How it differs from HiDream-I1

The original HiDream-I1, released in early 2025, was a 17B sparse-MoE DiT operating in latent space — architecturally conventional, compete-on-quality. O1 is a reset: the parameter count goes down to 8B, the VAE and text encoder come out, and the architecture itself is the contribution. The naming convention is also a clear nod to OpenAI’s reasoning-model rebrand — “O1” signals the integrated prompt-reasoning agent, even though the diffusion model itself is a standard one-shot sampler.

If you’re choosing between them today: I1 Dev is older, well-supported across inference platforms, and proven in production. O1 Dev is newer, smaller, scores higher on every benchmark the team reported, and renders text far more reliably — but the pixel-native architecture is novel enough that third-party tooling (ComfyUI nodes, quantizations, LoRA training scripts) will take time to catch up.

Where it fits

HiDream-O1-Image-Dev is the most architecturally interesting open-weight image model release of 2026 so far.
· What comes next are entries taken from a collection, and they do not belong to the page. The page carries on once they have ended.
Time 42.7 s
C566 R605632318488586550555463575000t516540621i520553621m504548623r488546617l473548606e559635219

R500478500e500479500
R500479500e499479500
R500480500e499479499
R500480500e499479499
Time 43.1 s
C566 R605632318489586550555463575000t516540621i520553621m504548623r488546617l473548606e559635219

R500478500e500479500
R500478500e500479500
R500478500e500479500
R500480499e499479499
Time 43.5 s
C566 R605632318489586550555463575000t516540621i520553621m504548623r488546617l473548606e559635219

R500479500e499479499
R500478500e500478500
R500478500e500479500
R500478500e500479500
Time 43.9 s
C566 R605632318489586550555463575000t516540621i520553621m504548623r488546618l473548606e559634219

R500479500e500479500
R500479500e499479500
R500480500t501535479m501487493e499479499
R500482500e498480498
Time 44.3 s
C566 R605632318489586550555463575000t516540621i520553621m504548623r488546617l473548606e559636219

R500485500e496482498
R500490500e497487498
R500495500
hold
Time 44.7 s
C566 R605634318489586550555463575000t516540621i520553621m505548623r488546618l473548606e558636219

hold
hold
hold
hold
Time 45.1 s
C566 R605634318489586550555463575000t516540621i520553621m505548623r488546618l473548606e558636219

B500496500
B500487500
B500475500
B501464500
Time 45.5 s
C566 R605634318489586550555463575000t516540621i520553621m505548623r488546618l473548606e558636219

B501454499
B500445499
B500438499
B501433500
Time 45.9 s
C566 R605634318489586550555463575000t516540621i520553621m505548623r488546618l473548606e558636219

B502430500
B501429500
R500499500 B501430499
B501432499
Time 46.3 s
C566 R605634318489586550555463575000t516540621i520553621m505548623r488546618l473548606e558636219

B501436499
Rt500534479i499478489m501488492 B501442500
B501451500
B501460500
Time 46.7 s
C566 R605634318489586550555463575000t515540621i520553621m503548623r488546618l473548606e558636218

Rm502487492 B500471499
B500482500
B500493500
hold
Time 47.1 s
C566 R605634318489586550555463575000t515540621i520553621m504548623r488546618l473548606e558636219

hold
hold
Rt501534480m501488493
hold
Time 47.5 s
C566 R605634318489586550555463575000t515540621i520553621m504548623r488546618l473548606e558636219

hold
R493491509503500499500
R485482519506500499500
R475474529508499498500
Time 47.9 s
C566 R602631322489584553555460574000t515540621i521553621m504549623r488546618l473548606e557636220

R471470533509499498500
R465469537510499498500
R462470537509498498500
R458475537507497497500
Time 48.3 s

The team made a contrarian bet — drop the latent space, drop the external encoders, do everything in one transformer — and the benchmarks back the bet, especially in the long-tail categories (text rendering, complex composition, multilingual) where latent models have historically struggled.

The Dev variant specifically is the one most people will actually run: 28 steps, no CFG, MIT license, single-checkpoint multi-task. If you’ve been waiting for an open model that matches GPT Image 2 or DALL-E 3 on text-in-image quality without the closed-API price, this is it.

The repo is at github.com/HiDream-ai/HiDream-O1-Image, the Dev weights are at huggingface.co/HiDream-ai/HiDream-O1-Image-Dev, and a hosted Space is up for trying it without the local install.